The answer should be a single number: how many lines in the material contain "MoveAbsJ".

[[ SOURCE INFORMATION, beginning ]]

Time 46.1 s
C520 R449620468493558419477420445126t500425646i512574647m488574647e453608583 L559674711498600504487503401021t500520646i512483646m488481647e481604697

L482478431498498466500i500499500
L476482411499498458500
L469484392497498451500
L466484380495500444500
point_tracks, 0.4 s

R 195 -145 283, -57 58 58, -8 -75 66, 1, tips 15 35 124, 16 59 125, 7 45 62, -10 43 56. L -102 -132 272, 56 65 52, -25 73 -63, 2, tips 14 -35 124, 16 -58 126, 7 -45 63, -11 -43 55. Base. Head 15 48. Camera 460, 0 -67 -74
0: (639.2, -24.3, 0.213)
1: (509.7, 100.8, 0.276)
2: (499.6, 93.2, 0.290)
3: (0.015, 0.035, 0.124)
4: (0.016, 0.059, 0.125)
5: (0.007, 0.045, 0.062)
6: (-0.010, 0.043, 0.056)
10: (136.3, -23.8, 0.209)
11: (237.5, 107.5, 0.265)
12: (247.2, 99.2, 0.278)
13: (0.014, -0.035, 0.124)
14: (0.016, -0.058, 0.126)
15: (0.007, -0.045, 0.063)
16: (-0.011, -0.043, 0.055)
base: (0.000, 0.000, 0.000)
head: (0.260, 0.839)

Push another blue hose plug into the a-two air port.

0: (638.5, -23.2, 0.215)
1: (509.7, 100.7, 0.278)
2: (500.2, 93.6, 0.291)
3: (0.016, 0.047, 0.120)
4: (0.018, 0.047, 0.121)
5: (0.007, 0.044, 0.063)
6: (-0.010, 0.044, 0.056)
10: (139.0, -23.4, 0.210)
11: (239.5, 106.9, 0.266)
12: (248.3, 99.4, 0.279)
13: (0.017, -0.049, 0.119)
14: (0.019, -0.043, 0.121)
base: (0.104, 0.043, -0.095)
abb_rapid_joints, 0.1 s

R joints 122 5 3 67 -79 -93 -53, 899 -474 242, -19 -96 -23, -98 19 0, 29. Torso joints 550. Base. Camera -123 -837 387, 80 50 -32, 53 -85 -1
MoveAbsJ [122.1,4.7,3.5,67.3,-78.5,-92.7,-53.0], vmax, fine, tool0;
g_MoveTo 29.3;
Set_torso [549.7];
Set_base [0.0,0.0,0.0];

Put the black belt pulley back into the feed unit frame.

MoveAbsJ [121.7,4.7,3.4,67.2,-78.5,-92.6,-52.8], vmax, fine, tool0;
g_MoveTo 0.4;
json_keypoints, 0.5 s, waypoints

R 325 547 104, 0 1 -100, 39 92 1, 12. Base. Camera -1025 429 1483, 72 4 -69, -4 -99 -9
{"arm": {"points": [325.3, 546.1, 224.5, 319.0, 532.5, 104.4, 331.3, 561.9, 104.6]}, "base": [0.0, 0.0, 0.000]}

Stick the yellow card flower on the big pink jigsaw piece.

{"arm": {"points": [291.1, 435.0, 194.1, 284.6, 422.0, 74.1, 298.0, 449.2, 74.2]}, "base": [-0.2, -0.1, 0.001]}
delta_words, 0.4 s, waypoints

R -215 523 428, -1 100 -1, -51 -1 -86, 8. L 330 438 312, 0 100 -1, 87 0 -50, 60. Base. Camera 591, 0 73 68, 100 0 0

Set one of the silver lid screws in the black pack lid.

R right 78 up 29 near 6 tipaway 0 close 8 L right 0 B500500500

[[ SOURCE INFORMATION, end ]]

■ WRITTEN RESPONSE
2